Canonical Estimates¶
In this tutorial we will discuss how estimates for various mean-field properties of a system can be evaluated in the canonical ensemble at finite temperatures. These estimates are useful for basis set extrapolation as well as comparison to the fully interacting results and are non-trivial to evaluate analytically. See [Malone15] for details.

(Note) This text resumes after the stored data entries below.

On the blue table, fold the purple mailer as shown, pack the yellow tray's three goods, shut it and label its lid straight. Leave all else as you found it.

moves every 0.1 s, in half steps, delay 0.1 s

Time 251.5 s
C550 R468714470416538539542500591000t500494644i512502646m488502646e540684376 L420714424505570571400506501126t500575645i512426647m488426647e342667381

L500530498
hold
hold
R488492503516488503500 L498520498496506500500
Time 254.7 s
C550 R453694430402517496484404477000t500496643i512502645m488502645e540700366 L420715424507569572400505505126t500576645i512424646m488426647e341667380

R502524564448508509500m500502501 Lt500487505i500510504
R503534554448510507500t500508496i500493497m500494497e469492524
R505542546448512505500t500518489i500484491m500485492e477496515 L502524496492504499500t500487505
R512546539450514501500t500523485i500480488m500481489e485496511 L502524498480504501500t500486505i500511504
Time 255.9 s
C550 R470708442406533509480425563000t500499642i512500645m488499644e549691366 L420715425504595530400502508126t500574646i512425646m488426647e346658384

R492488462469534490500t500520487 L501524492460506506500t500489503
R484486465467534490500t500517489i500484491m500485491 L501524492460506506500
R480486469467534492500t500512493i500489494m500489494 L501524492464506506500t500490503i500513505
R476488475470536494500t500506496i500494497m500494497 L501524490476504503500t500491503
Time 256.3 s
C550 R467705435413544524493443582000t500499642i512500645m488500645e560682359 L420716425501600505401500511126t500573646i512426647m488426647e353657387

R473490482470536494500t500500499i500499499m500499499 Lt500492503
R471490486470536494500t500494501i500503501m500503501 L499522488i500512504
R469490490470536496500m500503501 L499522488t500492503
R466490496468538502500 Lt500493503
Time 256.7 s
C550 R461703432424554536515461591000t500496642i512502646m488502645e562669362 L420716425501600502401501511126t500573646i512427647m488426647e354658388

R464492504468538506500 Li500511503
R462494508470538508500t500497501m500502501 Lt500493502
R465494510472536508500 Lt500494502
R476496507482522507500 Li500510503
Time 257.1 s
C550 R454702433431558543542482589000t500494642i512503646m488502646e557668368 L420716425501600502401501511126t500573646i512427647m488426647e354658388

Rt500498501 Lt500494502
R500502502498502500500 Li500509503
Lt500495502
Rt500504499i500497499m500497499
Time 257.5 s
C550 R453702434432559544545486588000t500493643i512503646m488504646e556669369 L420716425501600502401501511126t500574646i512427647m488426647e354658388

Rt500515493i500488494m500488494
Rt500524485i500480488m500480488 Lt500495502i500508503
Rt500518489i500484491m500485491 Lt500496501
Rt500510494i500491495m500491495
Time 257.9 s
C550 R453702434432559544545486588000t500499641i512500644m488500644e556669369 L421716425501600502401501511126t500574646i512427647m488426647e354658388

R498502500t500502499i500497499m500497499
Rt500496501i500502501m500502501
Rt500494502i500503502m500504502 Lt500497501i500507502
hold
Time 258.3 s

The input file is fairly simple:
sys = ueg {
nel = 7,
ms = 7,
dim = 3,
cutoff = 10,
rs = 1,
}
canonical_estimates {
sys = sys,
canonical_estimates = {
beta = 1,
nattempts = 10000,
ncycles = 1000,
fermi_temperature = true,
},
}
Here we attempt to generate N particle states making nattempts
attempts and then run
the simulation for ncycles*nattempts
iterations in total. The only other options
available are the inverse temperature desired, which can be scaled by the Fermi
temperature (where appropriate). Here we restrict ourself to the fully spin polarised UEG
in M=389 plane waves, which can be compared to the IP-DMQMC simulation in the DMQMC
tutorial.
Running the input file we find
$ hande.x canonical_estimates.lua > canonical_estimates.out
Inspecting the output
, we
see a number of columns for various estimates including the kinetic, potential, internal,
free energy and entropy - precise definitions of everything can be found in the output
file. The data can be analysed to find the mean and standard error using the
analyse_canonical.py
script in the tools/canonical_energy
subdirectory:
$ analyse_canonical.py canonical_estimates.out
which gives
Beta U_0 U_0_error T_0 T_0_error V_0 V_0_error N_ACC/N_ATT N_ACC/N_ATT_error F_0 F_0_error S_0 S_0_error T_HF T_HF_error U_HF U_HF_error V_HF V_HF_error
1.00000000e+00 3.34489604e+01 7.12207413e-03 3.42505858e+01 7.00598613e-03 -8.01625332e-01 1.43282029e-04 1.67618487e-01 1.16924926e-04 -1.83693842e+01 2.03921704e-03 1.79999929e+01 2.45760105e-03 3.37906337e+01 6.93061658e-03 3.29774580e+01 7.04945348e-03 -8.13175652e-01 1.46382195e-04
In particular, we can compare the values of \(U_0\) and \(U_{\mathrm{HF}}\) to the value of 32.91(4) Ha from the IP-DMQMC tutorial.